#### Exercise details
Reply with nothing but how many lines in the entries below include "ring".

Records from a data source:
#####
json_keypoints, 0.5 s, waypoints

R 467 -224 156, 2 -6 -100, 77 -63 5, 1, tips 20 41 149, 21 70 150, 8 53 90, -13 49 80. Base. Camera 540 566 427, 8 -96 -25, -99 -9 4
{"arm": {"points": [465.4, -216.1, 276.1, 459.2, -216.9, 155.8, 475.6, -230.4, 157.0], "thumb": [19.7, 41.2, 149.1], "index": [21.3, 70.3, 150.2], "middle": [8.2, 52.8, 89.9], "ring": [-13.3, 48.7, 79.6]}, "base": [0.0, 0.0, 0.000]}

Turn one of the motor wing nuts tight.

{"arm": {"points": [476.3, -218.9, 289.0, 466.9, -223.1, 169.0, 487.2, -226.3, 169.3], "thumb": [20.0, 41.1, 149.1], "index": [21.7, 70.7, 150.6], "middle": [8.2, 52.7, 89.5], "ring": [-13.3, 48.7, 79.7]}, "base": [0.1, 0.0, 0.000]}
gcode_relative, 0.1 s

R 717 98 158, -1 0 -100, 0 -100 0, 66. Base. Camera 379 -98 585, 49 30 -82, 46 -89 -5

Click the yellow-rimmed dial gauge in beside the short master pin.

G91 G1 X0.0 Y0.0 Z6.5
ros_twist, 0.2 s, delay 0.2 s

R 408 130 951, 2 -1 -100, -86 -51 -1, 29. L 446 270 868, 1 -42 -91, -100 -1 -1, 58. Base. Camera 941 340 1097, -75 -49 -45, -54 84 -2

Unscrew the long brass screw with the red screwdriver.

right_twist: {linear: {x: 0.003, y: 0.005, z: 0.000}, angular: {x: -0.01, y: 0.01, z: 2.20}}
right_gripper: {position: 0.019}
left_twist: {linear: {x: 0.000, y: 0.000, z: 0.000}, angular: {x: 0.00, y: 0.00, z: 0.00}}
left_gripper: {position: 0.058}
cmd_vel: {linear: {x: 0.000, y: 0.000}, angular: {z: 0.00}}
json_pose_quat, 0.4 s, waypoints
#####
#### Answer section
2